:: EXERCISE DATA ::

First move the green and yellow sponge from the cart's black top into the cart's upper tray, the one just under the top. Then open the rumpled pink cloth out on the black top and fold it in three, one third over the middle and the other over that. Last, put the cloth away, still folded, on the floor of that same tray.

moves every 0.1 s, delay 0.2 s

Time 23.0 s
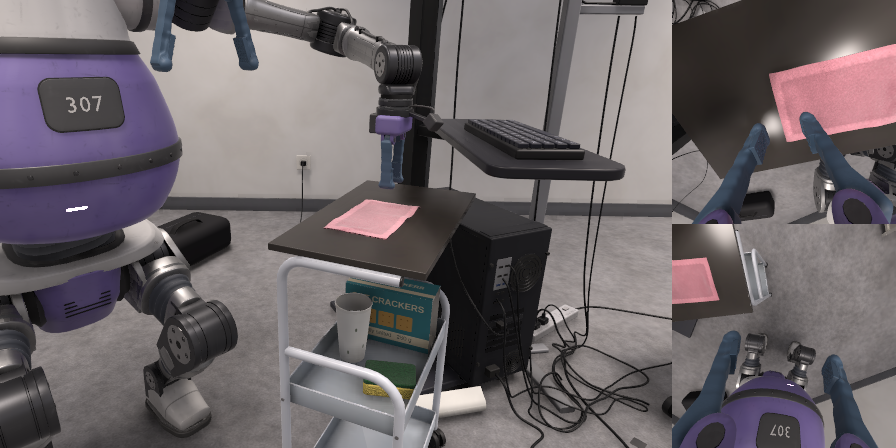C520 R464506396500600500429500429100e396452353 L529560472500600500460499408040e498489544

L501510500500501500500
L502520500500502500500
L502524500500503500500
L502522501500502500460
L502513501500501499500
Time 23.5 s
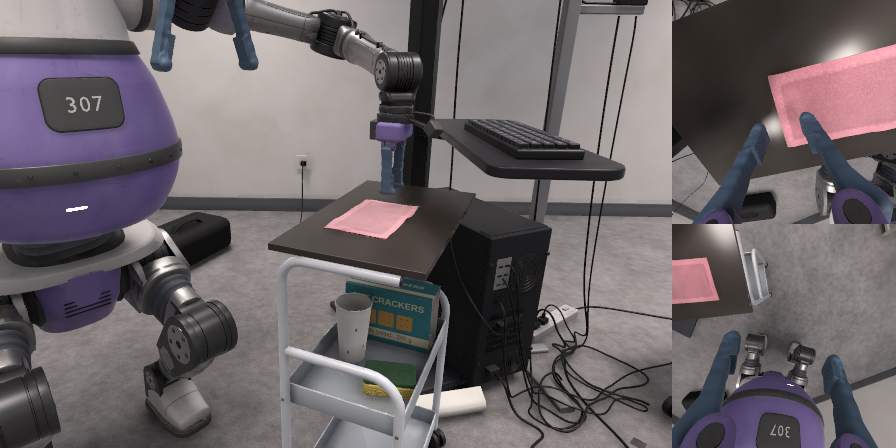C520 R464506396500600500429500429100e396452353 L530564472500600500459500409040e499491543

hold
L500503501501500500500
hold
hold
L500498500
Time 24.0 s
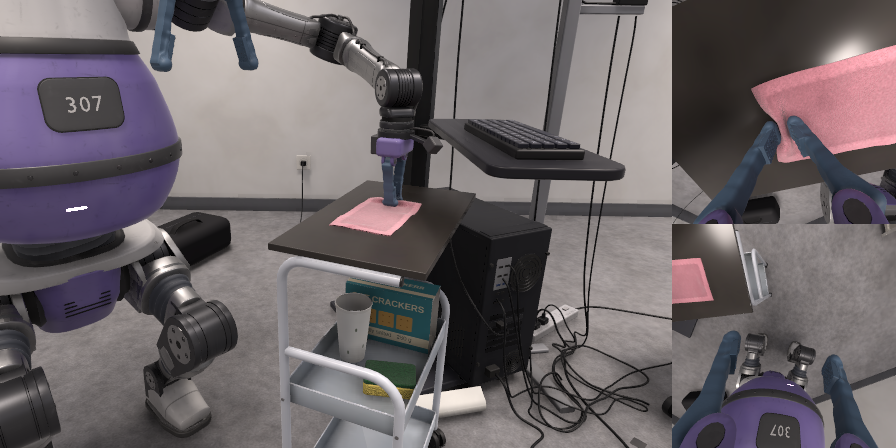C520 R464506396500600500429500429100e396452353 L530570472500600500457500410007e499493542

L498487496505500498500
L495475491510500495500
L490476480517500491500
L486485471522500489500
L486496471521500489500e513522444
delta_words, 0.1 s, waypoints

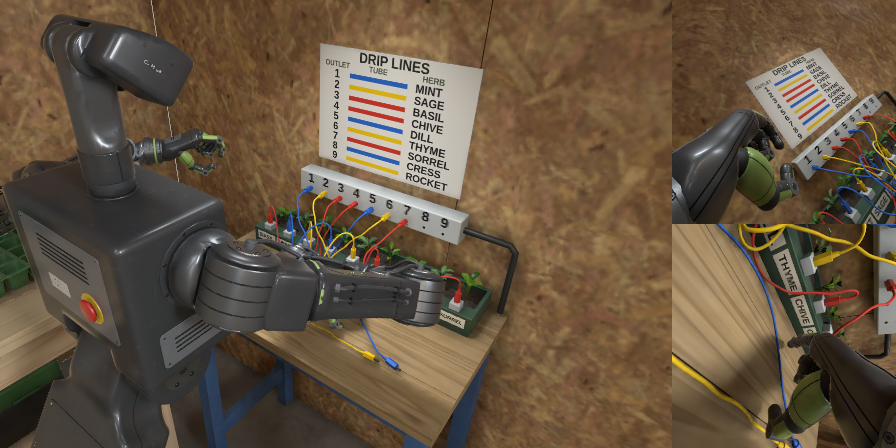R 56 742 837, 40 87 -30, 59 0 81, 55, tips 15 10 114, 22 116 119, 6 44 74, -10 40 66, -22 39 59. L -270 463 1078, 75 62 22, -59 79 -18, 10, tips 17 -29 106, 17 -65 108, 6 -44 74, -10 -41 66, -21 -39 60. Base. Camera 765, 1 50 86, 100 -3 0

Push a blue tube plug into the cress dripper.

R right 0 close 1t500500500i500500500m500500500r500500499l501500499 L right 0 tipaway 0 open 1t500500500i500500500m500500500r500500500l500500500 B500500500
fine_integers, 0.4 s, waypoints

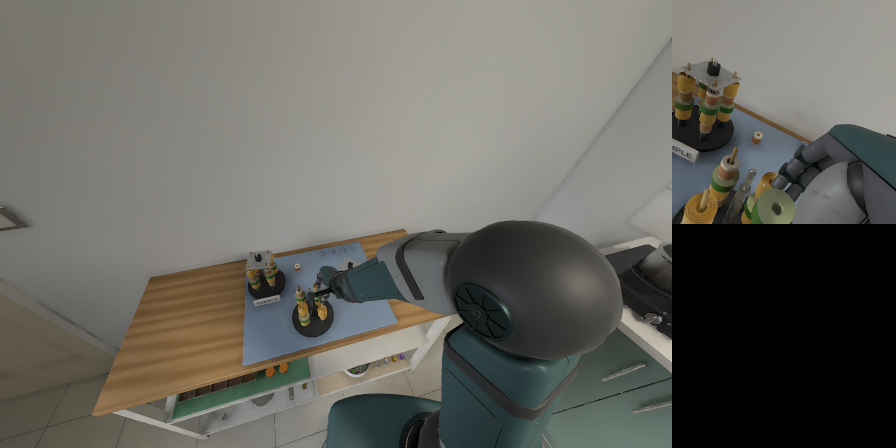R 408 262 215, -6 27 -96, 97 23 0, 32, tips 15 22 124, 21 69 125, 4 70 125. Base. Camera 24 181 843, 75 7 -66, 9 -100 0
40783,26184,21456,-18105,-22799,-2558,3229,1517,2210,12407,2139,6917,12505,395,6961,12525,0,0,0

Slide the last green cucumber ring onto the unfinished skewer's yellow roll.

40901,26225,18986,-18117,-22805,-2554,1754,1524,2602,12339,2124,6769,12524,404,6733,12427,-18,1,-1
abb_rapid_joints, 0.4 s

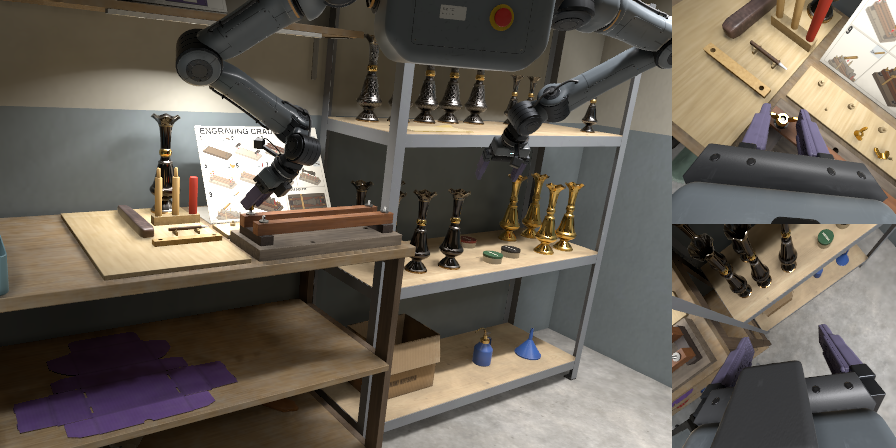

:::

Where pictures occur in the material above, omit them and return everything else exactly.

First move the green and yellow sponge from the cart's black top into the cart's upper tray, the one just under the top. Then open the rumpled pink cloth out on the black top and fold it in three, one third over the middle and the other over that. Last, put the cloth away, still folded, on the floor of that same tray.

moves every 0.1 s, delay 0.2 s

Time 23.0 s
C520 R464506396500600500429500429100e396452353 L529560472500600500460499408040e498489544

L501510500500501500500
L502520500500502500500
L502524500500503500500
L502522501500502500460
L502513501500501499500
Time 23.5 s
C520 R464506396500600500429500429100e396452353 L530564472500600500459500409040e499491543

hold
L500503501501500500500
hold
hold
L500498500
Time 24.0 s
C520 R464506396500600500429500429100e396452353 L530570472500600500457500410007e499493542

L498487496505500498500
L495475491510500495500
L490476480517500491500
L486485471522500489500
L486496471521500489500e513522444
delta_words, 0.1 s, waypoints

R 56 742 837, 40 87 -30, 59 0 81, 55, tips 15 10 114, 22 116 119, 6 44 74, -10 40 66, -22 39 59. L -270 463 1078, 75 62 22, -59 79 -18, 10, tips 17 -29 106, 17 -65 108, 6 -44 74, -10 -41 66, -21 -39 60. Base. Camera 765, 1 50 86, 100 -3 0

Push a blue tube plug into the cress dripper.

R right 0 close 1t500500500i500500500m500500500r500500499l501500499 L right 0 tipaway 0 open 1t500500500i500500500m500500500r500500500l500500500 B500500500
fine_integers, 0.4 s, waypoints

R 408 262 215, -6 27 -96, 97 23 0, 32, tips 15 22 124, 21 69 125, 4 70 125. Base. Camera 24 181 843, 75 7 -66, 9 -100 0
40783,26184,21456,-18105,-22799,-2558,3229,1517,2210,12407,2139,6917,12505,395,6961,12525,0,0,0

Slide the last green cucumber ring onto the unfinished skewer's yellow roll.

40901,26225,18986,-18117,-22805,-2554,1754,1524,2602,12339,2124,6769,12524,404,6733,12427,-18,1,-1
abb_rapid_joints, 0.4 s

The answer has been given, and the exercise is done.